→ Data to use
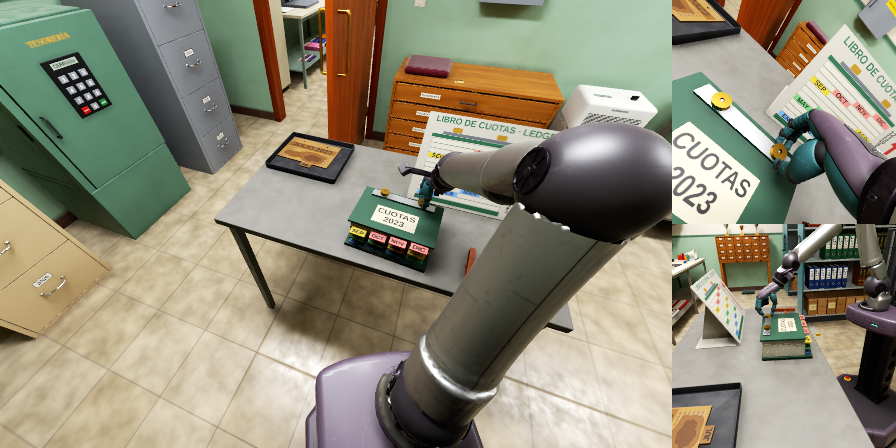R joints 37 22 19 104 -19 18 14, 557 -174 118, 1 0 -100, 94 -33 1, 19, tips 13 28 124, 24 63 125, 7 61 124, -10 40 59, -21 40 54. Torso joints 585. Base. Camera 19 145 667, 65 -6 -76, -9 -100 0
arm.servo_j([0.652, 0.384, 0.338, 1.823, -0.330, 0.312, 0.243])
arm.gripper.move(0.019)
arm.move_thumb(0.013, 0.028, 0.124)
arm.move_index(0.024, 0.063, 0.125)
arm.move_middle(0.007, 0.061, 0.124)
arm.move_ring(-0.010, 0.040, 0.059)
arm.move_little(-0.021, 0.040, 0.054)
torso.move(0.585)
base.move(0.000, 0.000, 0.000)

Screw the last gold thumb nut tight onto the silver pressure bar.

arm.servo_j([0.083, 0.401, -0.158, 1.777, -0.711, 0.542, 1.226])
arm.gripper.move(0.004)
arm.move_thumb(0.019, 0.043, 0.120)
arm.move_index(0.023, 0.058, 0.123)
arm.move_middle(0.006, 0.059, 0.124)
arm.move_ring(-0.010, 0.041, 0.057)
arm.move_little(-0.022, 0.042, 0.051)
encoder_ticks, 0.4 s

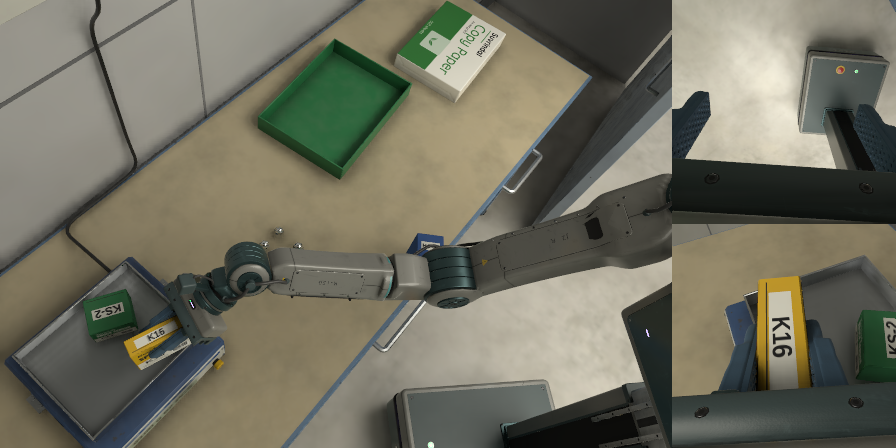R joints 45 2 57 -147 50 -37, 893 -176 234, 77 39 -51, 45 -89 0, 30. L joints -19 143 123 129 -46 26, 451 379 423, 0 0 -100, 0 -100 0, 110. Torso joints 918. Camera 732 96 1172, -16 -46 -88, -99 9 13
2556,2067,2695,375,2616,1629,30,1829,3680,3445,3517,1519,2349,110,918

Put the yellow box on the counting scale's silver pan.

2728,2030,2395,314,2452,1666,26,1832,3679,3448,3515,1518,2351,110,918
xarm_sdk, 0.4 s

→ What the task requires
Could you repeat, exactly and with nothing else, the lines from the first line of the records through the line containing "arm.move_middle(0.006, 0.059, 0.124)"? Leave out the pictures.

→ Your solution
R joints 37 22 19 104 -19 18 14, 557 -174 118, 1 0 -100, 94 -33 1, 19, tips 13 28 124, 24 63 125, 7 61 124, -10 40 59, -21 40 54. Torso joints 585. Base. Camera 19 145 667, 65 -6 -76, -9 -100 0
arm.servo_j([0.652, 0.384, 0.338, 1.823, -0.330, 0.312, 0.243])
arm.gripper.move(0.019)
arm.move_thumb(0.013, 0.028, 0.124)
arm.move_index(0.024, 0.063, 0.125)
arm.move_middle(0.007, 0.061, 0.124)
arm.move_ring(-0.010, 0.040, 0.059)
arm.move_little(-0.021, 0.040, 0.054)
torso.move(0.585)
base.move(0.000, 0.000, 0.000)

Screw the last gold thumb nut tight onto the silver pressure bar.

arm.servo_j([0.083, 0.401, -0.158, 1.777, -0.711, 0.542, 1.226])
arm.gripper.move(0.004)
arm.move_thumb(0.019, 0.043, 0.120)
arm.move_index(0.023, 0.058, 0.123)
arm.move_middle(0.006, 0.059, 0.124)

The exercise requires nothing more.